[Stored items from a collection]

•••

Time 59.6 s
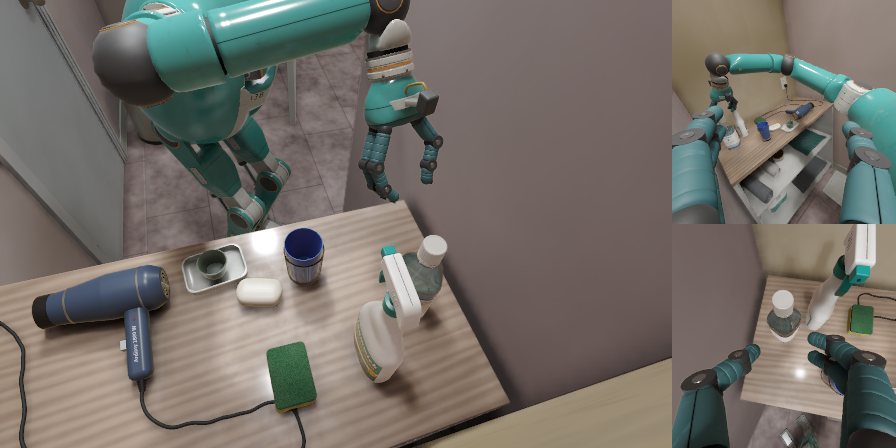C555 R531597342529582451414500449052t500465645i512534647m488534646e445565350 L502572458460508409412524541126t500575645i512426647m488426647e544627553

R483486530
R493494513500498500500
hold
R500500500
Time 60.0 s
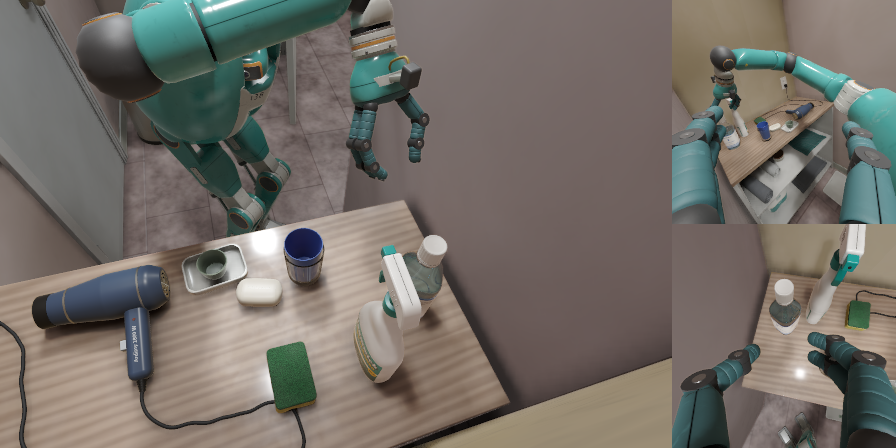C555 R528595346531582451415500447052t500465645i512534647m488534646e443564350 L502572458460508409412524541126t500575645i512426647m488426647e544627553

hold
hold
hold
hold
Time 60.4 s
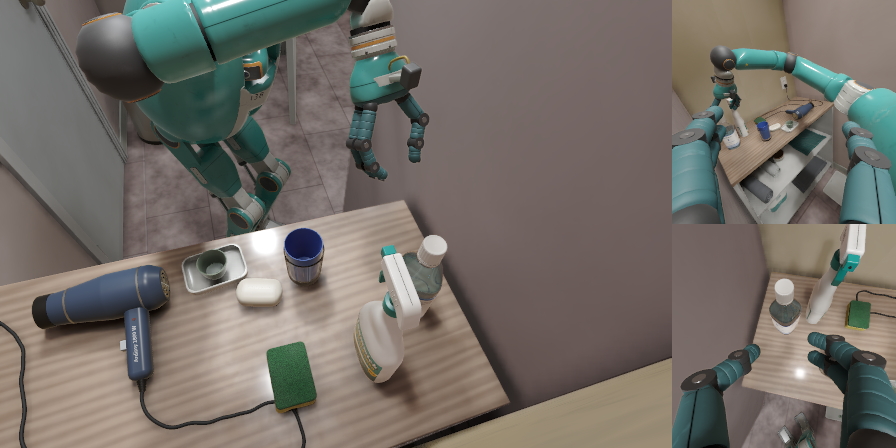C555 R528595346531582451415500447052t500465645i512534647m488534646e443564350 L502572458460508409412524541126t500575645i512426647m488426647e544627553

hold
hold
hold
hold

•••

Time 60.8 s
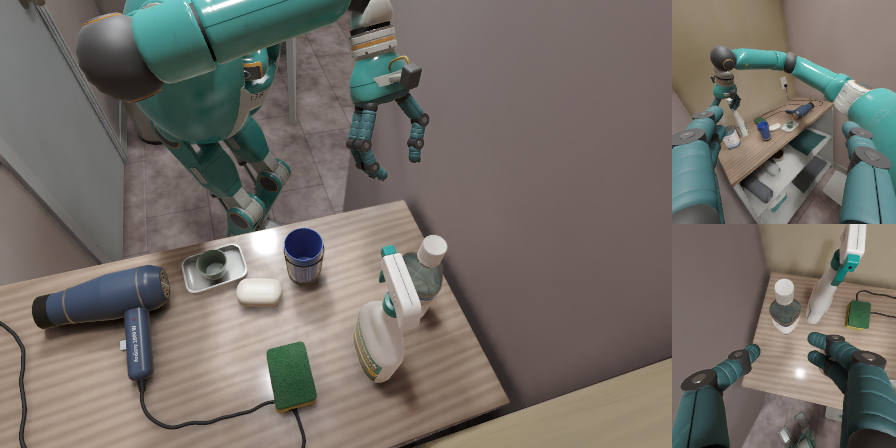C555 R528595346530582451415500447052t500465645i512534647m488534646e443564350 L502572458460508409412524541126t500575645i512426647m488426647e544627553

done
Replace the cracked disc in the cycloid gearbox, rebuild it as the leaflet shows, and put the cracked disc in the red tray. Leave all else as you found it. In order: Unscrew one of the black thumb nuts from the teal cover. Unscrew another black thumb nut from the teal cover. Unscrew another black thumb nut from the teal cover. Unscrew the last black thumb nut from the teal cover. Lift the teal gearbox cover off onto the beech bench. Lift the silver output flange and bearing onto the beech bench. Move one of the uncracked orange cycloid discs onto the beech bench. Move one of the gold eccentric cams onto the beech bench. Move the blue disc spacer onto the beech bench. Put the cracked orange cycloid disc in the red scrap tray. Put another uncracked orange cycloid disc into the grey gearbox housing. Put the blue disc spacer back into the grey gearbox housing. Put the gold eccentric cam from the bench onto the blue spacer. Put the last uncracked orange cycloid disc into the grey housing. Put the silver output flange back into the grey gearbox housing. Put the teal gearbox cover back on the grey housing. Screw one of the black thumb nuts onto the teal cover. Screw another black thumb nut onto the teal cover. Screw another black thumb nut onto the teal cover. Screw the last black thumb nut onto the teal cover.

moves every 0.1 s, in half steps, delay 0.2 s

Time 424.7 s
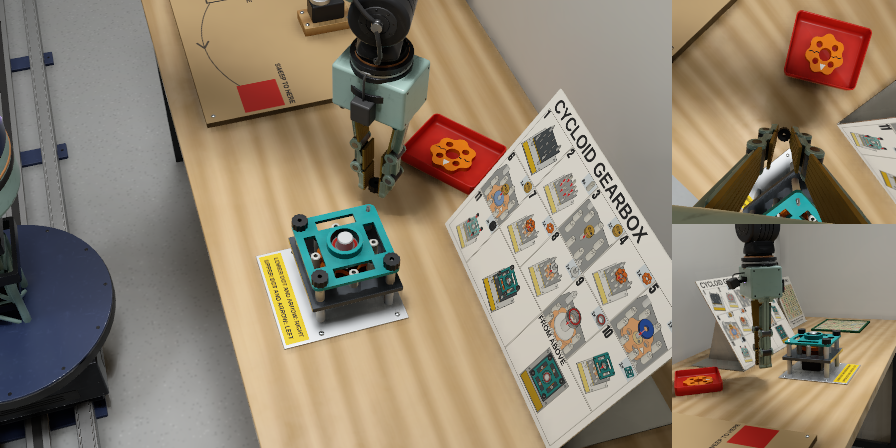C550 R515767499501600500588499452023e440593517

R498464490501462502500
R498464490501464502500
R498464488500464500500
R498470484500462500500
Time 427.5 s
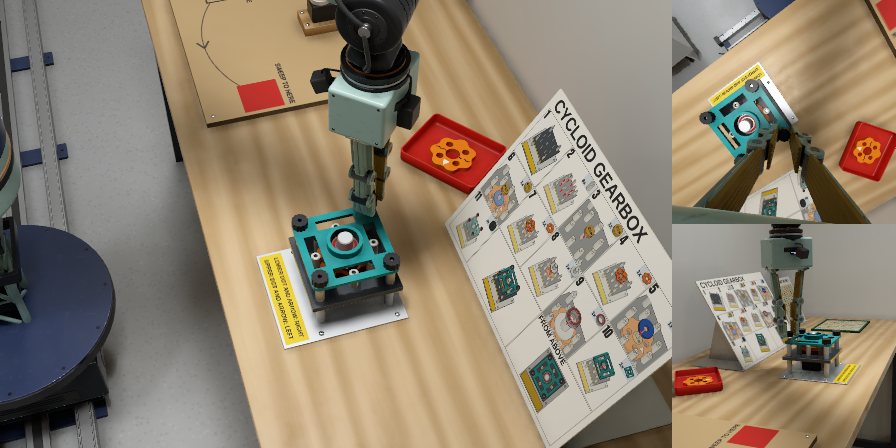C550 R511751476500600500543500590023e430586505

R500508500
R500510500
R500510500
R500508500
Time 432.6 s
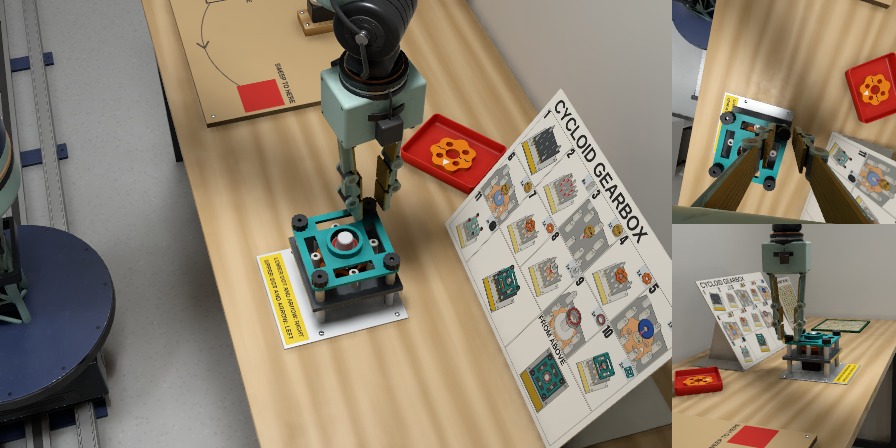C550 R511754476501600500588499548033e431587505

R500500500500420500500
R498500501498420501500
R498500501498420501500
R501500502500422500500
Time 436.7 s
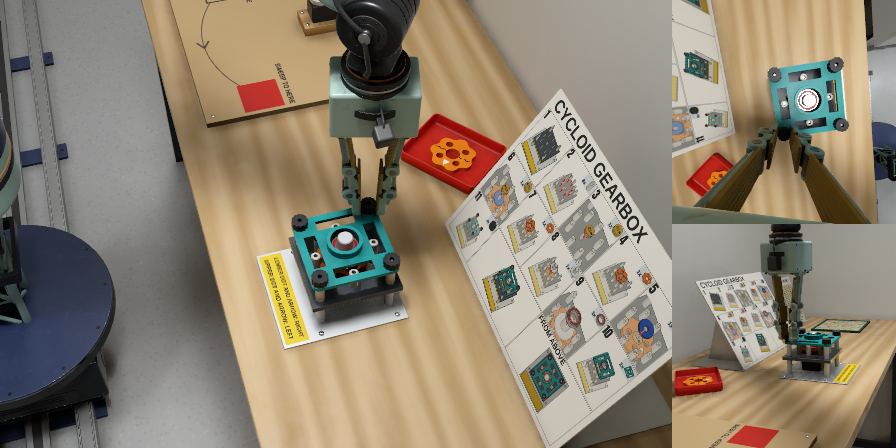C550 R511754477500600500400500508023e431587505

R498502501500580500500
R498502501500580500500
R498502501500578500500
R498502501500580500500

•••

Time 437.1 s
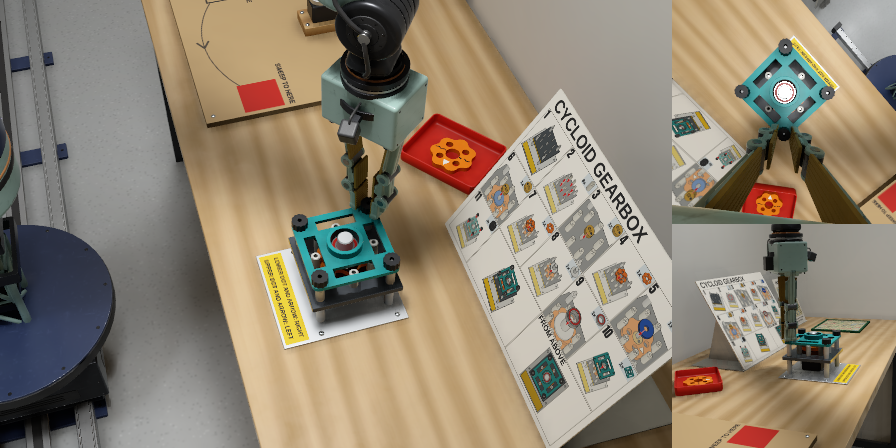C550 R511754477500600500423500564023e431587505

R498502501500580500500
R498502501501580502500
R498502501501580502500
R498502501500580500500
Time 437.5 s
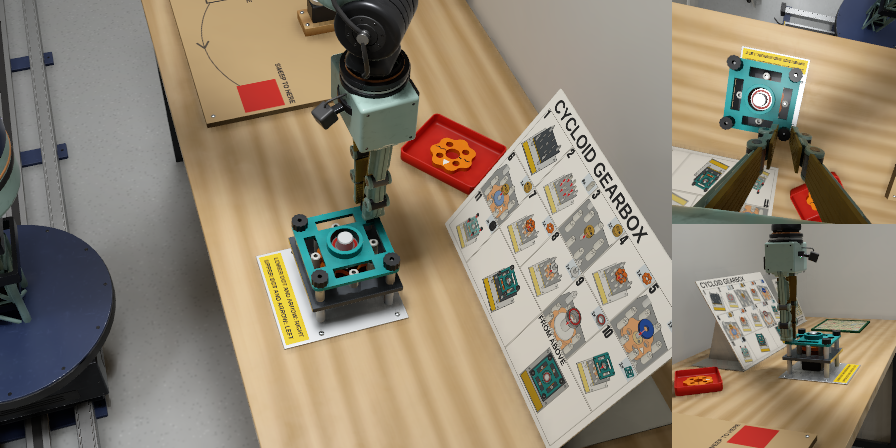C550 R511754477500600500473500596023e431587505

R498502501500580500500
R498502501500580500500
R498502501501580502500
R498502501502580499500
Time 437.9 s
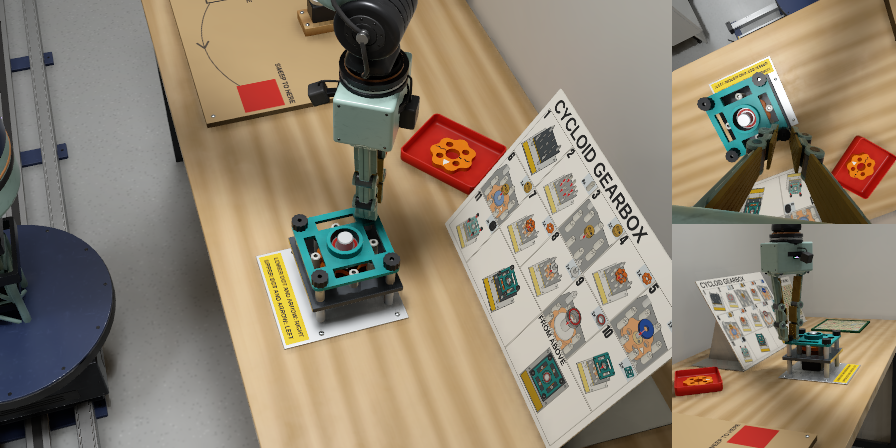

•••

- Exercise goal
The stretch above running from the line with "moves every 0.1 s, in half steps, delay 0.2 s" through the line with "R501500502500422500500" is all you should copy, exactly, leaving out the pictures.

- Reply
moves every 0.1 s, in half steps, delay 0.2 s

Time 424.7 s
C550 R515767499501600500588499452023e440593517

R498464490501462502500
R498464490501464502500
R498464488500464500500
R498470484500462500500
Time 427.5 s
C550 R511751476500600500543500590023e430586505

R500508500
R500510500
R500510500
R500508500
Time 432.6 s
C550 R511754476501600500588499548033e431587505

R500500500500420500500
R498500501498420501500
R498500501498420501500
R501500502500422500500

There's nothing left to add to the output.